Le cronache dalla prima linea del conflitto in Ucraina sono oggetto di critica da parte dell’opinione pubblica in Occidente, specialmente sui social, perché sarebbero inquinate dalla propaganda americana. Non è così: nei talk show, che ospitano rappresentanti politici vicini al Cremlino e giornalisti moscoviti pro-Putin, e in Facebook dove si mette in dubbio la veridicità di ogni azione mortale compiuta dai militari invasori, è molto più attiva e radicata la propaganda russa, nota per aver influenzato anche che le campagne elettorali in Europa a favore di leader sovranisti e di Donald Trump negli Usa, nelle presidenziali del 2016. Ma tant’è. Ormai vengono messe in dubbio anche fonti autorevoli come le organizzazioni non governative che operano sul campo e vedono ciò che accade, o agenzie delle Nazioni Unite. «Quasi cento giorni di guerra in Ucraina hanno avuto conseguenze devastanti per i bambini, di una portata e a una velocità mai viste dalla Seconda guerra mondiale» ha dichiarato ieri l’Unicef spiegando che sono oltre 5,2 milioni i piccoli bisognosi di assistenza umanitaria: tre milioni nel Paese aggredito e oltre 2,2 milioni negli Stati che ospitano rifugiati. Circa due bambini su tre sono stati sfollati a causa dei combattimenti e molte scuole sono state distrutte dalle bombe. In più un milione e mezzo di piccoli rischiano una grave crisi alimentare. Sempre l’Unicef segnala che dal 24 febbraio scorso più di due bambini vengono uccisi e oltre 4 feriti ogni giorno (per un totale rispettivamente di 262 e 415). Ma ci sarà chi metterà in discussione anche questi numeri.

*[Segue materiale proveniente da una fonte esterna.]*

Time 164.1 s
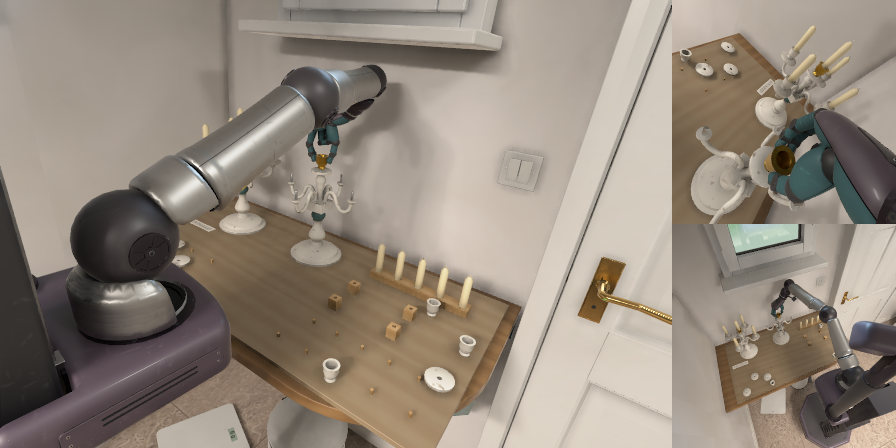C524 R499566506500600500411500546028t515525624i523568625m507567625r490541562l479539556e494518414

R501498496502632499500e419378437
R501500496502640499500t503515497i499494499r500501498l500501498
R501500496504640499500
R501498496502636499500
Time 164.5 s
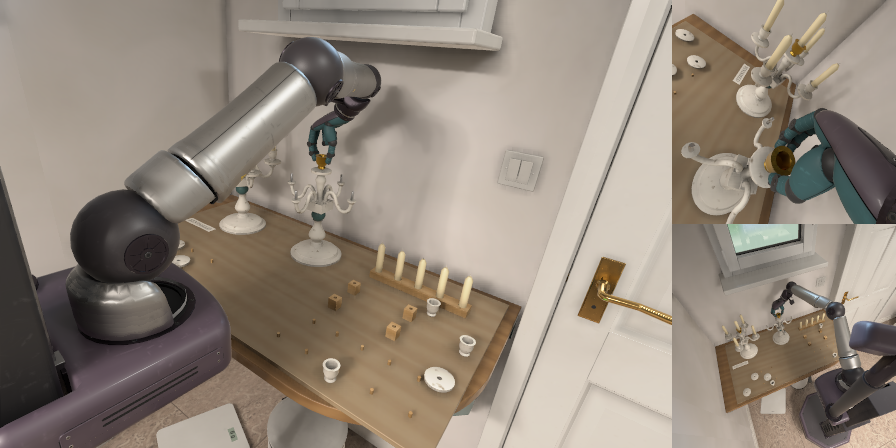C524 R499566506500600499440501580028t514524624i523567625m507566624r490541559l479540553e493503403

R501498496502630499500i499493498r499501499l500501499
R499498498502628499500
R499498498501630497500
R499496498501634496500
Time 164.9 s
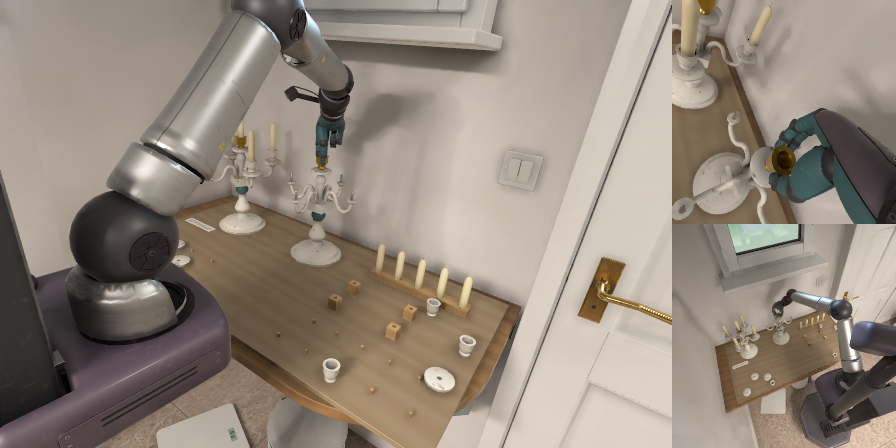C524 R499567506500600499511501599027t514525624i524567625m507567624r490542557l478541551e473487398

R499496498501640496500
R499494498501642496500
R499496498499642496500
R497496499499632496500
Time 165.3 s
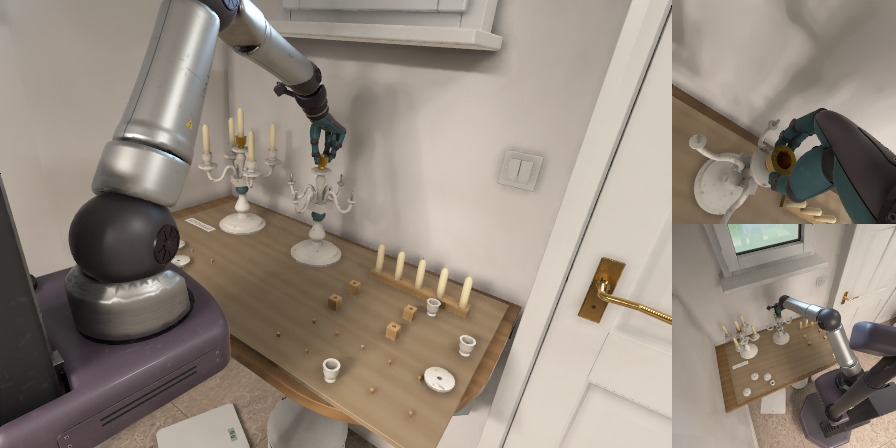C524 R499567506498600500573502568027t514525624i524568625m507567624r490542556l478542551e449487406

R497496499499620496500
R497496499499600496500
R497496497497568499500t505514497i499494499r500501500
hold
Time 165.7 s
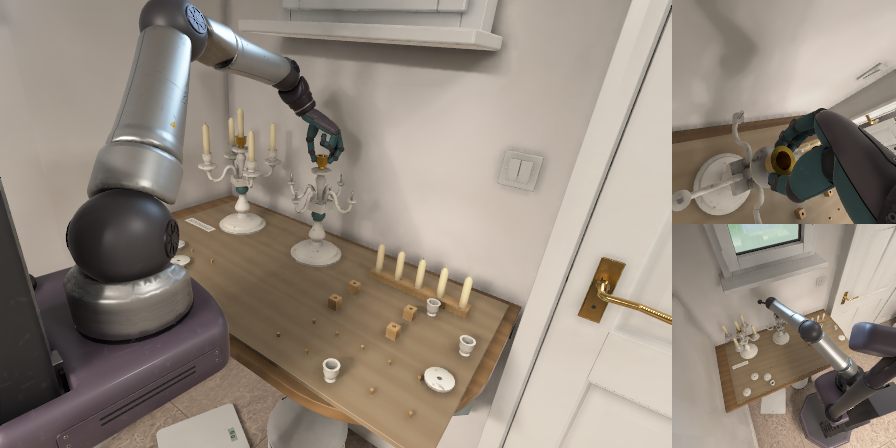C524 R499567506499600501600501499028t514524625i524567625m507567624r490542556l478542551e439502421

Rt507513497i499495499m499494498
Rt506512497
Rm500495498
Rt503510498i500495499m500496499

Va restituito l’onore agli inviati di guerra, che consapevolmente rischiano la vita per essere più vicini possibile ai fatti e poterli raccontare nel dettaglio. Quando non riescono ad essere testimoni di una vicenda bellica, riportano le versioni dei due belligeranti con le relative fonti. Un atto di correttezza e di coscienza dei propri limiti. Ma spesso i giornalisti vengono tenuti volutamente lontani dalle zone dei combattimenti, soprattutto dai luoghi dove vengono compiuti crimini di guerra: sono infatti testimoni scomodi. Ma nell’epoca dei social e dei dibattiti sguaiati nei talk show, dove le opinioni vengono confuse con la realtà, è confortante sapere che c’è ancora chi va alla ricerca dei fatti, avvicinandosi il più possibile alle zone dove avvengono. In questa vicinanza il mestiere dell’inviato di guerra negli anni non è cambiato molto, anche se deve competere con fonti di «notizie» poco credibili. Il grande fotografo Robert Capa diceva che «non esistono foto belle o foto brutte, ma prese da vicino o da lontano». Vale anche per gli articoli: l’essere prossimi alle vicende e al loro evolversi rischiando la vita, rende gli inviati di guerra degni di rispetto. Non solo da morti.